3.13 The Response Time Analysis of Global Fixed-Priority (RTAGFP)

This algorithm states a new analysis that improves over current state-of-the-art (SOA) response time analysis (RTA) by reducing its pessimism. Finally, how to improve the new response time analysis method by empirical tests with arbitrarily generated task sets [19, 20]. The RTA with Limited Carry-in (RTA-LC) [21] is the most accurate algorithm for RTA of global FP scheduling on multiprocessors. In this paper, first propose a new formula to bound the workload of carry-in jobs.

3.14 New Response Time Bounds for Fixed Priority (RTBFP)

This algorithm improves analysis precision response time for sporadic tasks on multiprocessor systems where the limits of tasks are within their periods and task systems with random limits, allowing tasks to have limits beyond the end of their periods [22]. In this paper, there are two main contribution folds such as: (1) The analysis precision has been significantly improved against previous work, and (2) To my knowledge, this is the first work to rectify the RTA problem of arbitrary-deadline systems on multiprocessors.

3.15 Load-Based Schedulability Analysis of Certificate Mixed-Criticality System (LBSCMCS)
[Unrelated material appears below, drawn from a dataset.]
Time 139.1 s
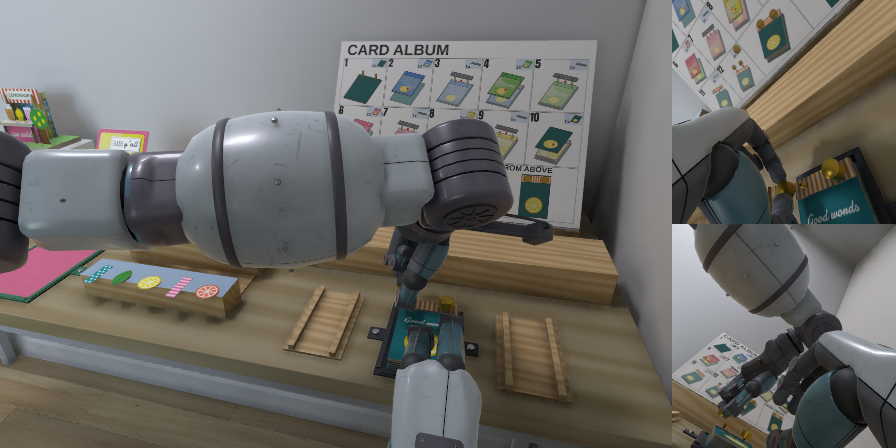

It is apriority-based algorithm for scheduling such mixed-criticality systems on preemptive uniprocessor platforms. This paper shows that this algorithm is strictly better to prior algorithms that have been used for scheduling mixed-criticality systems needing certification [23]. The conventional real-time scheduling theory does not address the certification consideration which give rise to fundamental new resource allocation and scheduling challenges (Table 1).
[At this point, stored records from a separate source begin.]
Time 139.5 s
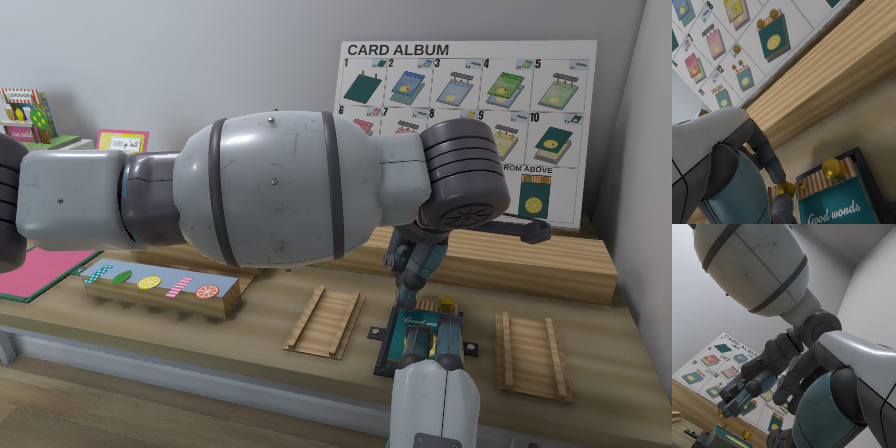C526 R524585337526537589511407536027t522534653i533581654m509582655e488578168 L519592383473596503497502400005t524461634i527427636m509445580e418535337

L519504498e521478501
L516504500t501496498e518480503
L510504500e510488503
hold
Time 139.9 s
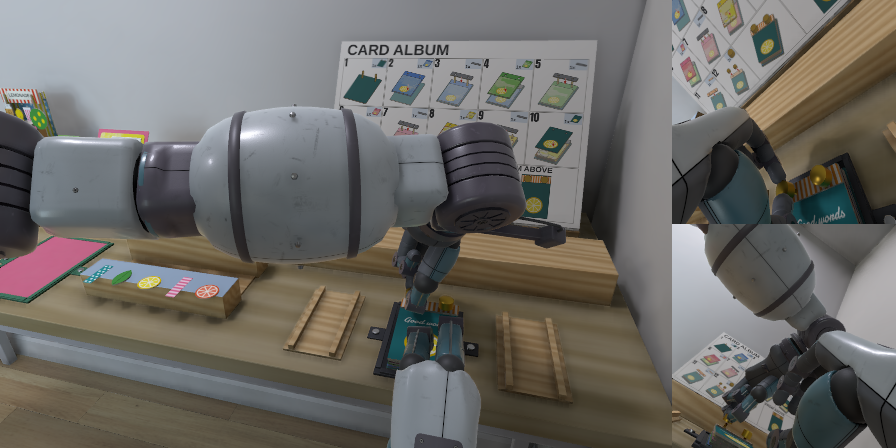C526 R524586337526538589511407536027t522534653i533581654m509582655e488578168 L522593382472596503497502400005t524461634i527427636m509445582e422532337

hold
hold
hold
Table 1 Existing dynamic scheduling algorithm

4 Comparison of Dynamic Scheduling Algorithms on HMS and HTS

A Comparison of aspects influencing the homogeneous and heterogeneous environment has been done and different algorithms are discussed. Out of which, ETF and DLS were applied on homogeneous setting while OSDTG and DLBGA were applied on heterogeneous setting, although their objective were same, i.e., to minimize the execution time and makespan. DTS algorithm may be adding fault-tolerance, whereas DLSGA can be homogeneous in future. FTDTGS is useful for recovery from faults without global coordination, while DTSLB is pre-emptive and dependent in nature, yet both use HTS. The goal of RTAGFP and RTBFP improves the response time but cannot be applied on same system. The objectives, merits, and future enhancement of the algorithm have already been discussed. This review is mainly focused on the parameters such as makespan, running time, resource utilization load balancing, speedup, efficiency, and high performance.
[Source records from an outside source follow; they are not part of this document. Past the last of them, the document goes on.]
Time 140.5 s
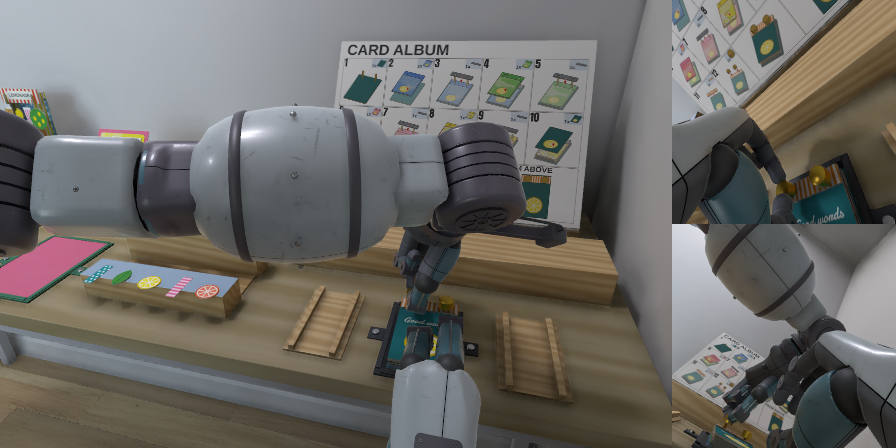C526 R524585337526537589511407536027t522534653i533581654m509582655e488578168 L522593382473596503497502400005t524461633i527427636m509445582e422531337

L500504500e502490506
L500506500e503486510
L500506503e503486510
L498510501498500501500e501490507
5 Conclusion and Future Work

The paper gives a short review of DSA for HMS and HTS. In this study, we found that dynamic scheduling algorithm is important to scheduling. It helps in answering questions such as: how to minimize the execution time and makespan, how to load balance on each processor, how to manage selection of task, and how to improve performance utilization and efficiency of system. It is also analyzed that load balancing issue in HMS was found easier compare to HTS in essence of load capacity. The appliance of the dynamic scheduling algorithm is a rapidly developing research area.

Hence, on the basis of this study in future will propose a novel dynamic scheduling algorithm for homogeneous as well as heterogeneous system to better performance.